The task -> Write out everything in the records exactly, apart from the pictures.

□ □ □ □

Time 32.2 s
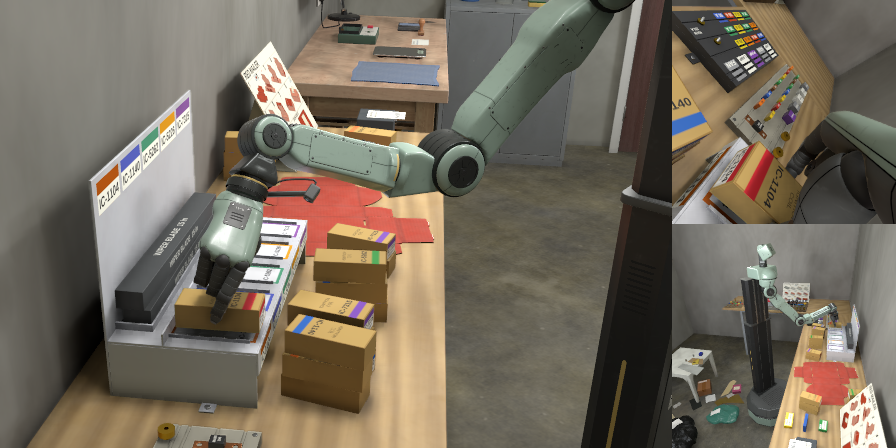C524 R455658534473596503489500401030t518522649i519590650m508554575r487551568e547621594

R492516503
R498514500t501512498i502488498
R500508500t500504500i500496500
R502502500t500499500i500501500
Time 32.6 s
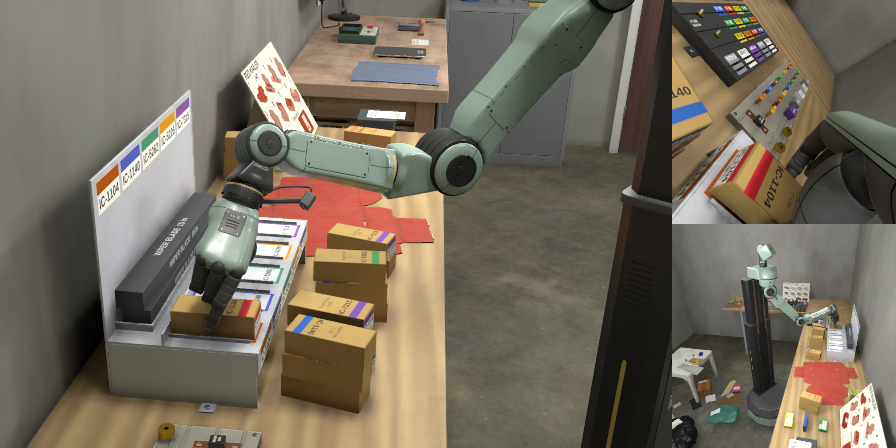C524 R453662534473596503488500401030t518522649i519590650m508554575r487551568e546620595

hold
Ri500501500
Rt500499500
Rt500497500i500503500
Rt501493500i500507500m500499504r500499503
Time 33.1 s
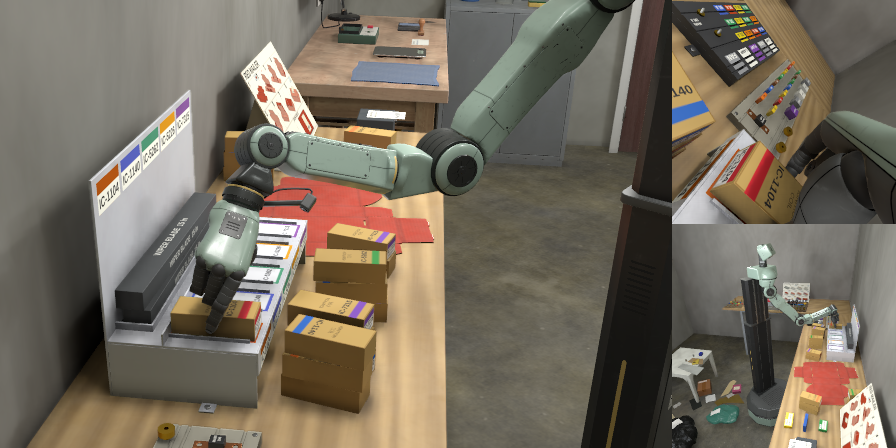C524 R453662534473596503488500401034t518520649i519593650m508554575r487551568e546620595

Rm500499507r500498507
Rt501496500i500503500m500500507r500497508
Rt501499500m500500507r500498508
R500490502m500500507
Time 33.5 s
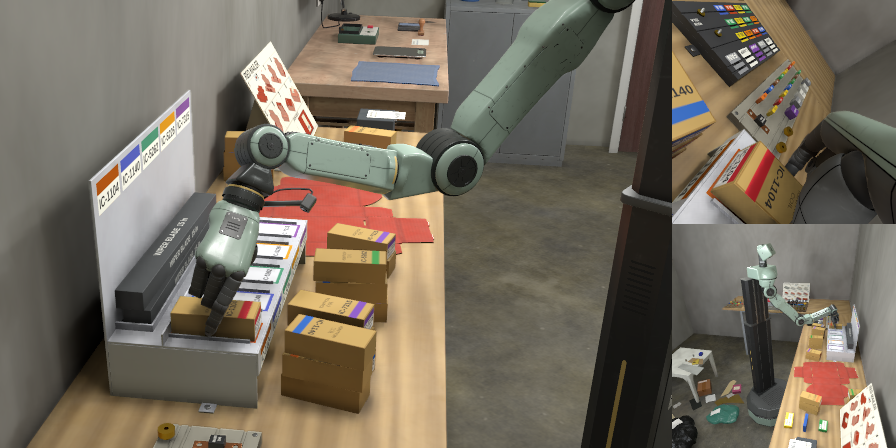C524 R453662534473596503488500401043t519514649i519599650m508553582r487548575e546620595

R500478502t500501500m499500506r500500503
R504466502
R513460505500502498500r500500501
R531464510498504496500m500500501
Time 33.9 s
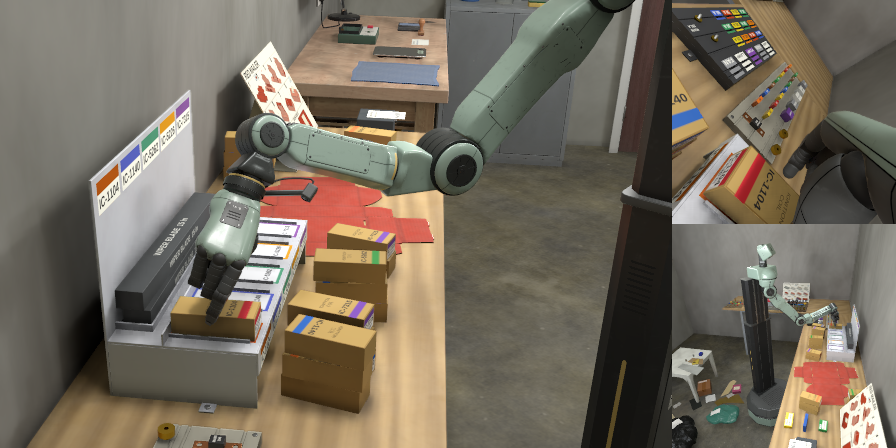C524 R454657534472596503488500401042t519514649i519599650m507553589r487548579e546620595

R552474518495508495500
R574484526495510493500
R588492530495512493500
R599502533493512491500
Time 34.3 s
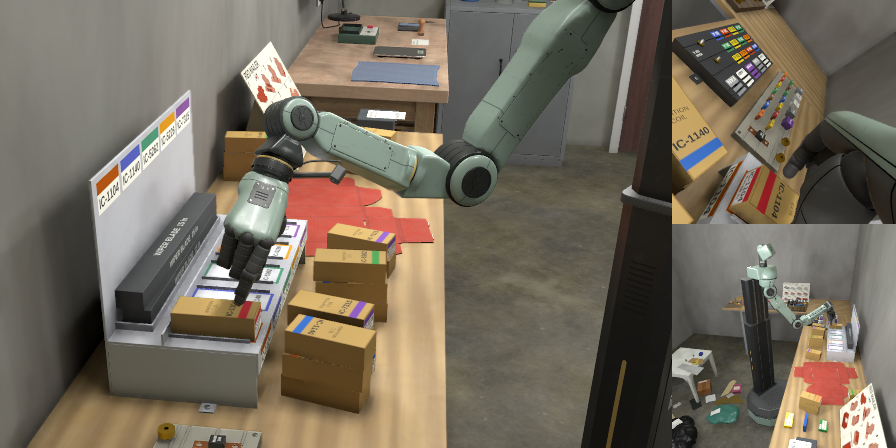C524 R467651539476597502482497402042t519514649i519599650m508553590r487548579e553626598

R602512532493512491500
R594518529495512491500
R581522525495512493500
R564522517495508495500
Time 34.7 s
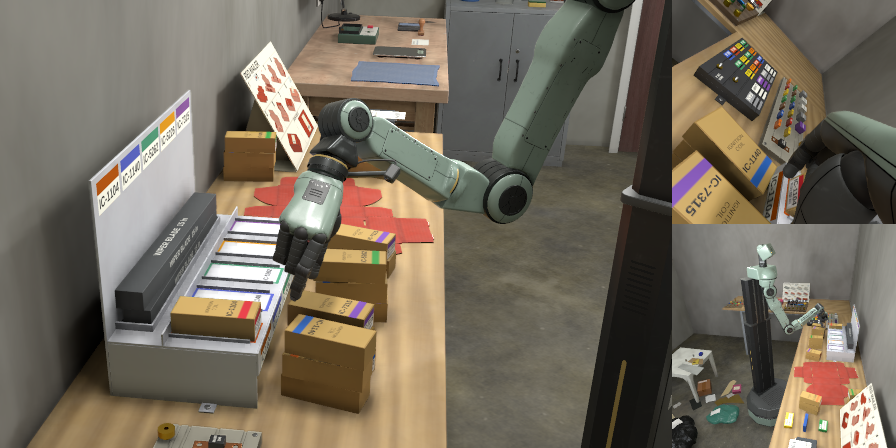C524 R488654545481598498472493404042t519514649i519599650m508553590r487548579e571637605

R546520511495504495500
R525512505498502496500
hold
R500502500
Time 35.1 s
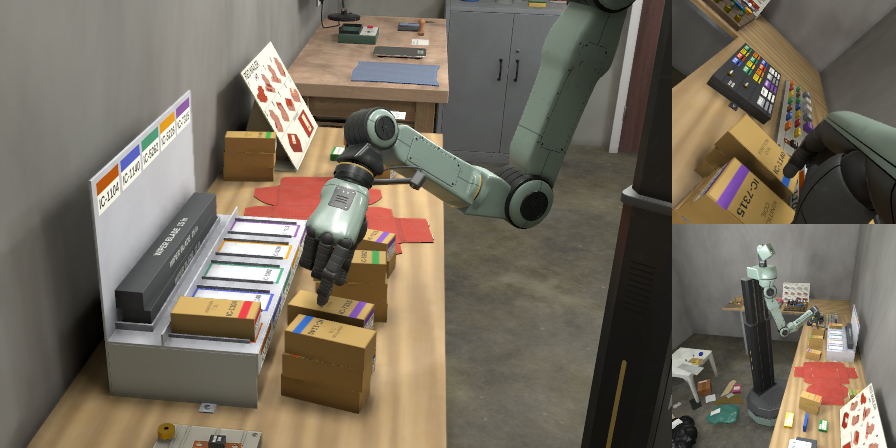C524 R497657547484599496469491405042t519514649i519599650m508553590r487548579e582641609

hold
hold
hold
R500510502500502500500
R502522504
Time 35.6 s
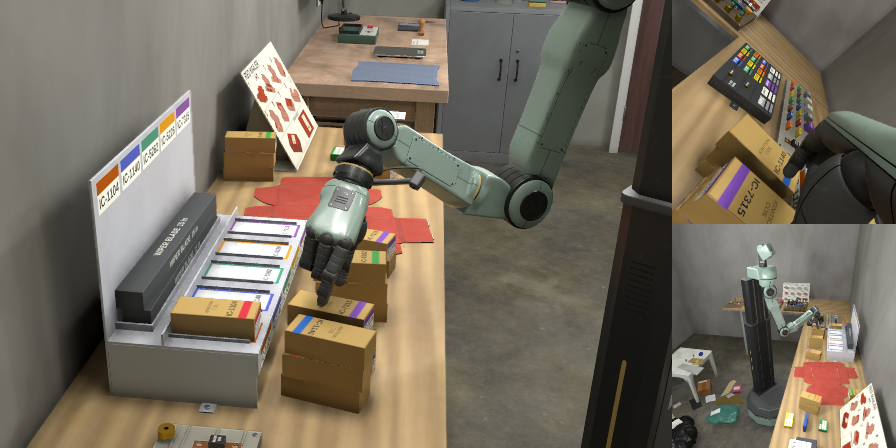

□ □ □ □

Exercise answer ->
Time 32.2 s
C524 R455658534473596503489500401030t518522649i519590650m508554575r487551568e547621594

R492516503
R498514500t501512498i502488498
R500508500t500504500i500496500
R502502500t500499500i500501500
Time 32.6 s
C524 R453662534473596503488500401030t518522649i519590650m508554575r487551568e546620595

hold
Ri500501500
Rt500499500
Rt500497500i500503500
Rt501493500i500507500m500499504r500499503
Time 33.1 s
C524 R453662534473596503488500401034t518520649i519593650m508554575r487551568e546620595

Rm500499507r500498507
Rt501496500i500503500m500500507r500497508
Rt501499500m500500507r500498508
R500490502m500500507
Time 33.5 s
C524 R453662534473596503488500401043t519514649i519599650m508553582r487548575e546620595

R500478502t500501500m499500506r500500503
R504466502
R513460505500502498500r500500501
R531464510498504496500m500500501
Time 33.9 s
C524 R454657534472596503488500401042t519514649i519599650m507553589r487548579e546620595

R552474518495508495500
R574484526495510493500
R588492530495512493500
R599502533493512491500
Time 34.3 s
C524 R467651539476597502482497402042t519514649i519599650m508553590r487548579e553626598

R602512532493512491500
R594518529495512491500
R581522525495512493500
R564522517495508495500
Time 34.7 s
C524 R488654545481598498472493404042t519514649i519599650m508553590r487548579e571637605

R546520511495504495500
R525512505498502496500
hold
R500502500
Time 35.1 s
C524 R497657547484599496469491405042t519514649i519599650m508553590r487548579e582641609

hold
hold
hold
R500510502500502500500
R502522504
Time 35.6 s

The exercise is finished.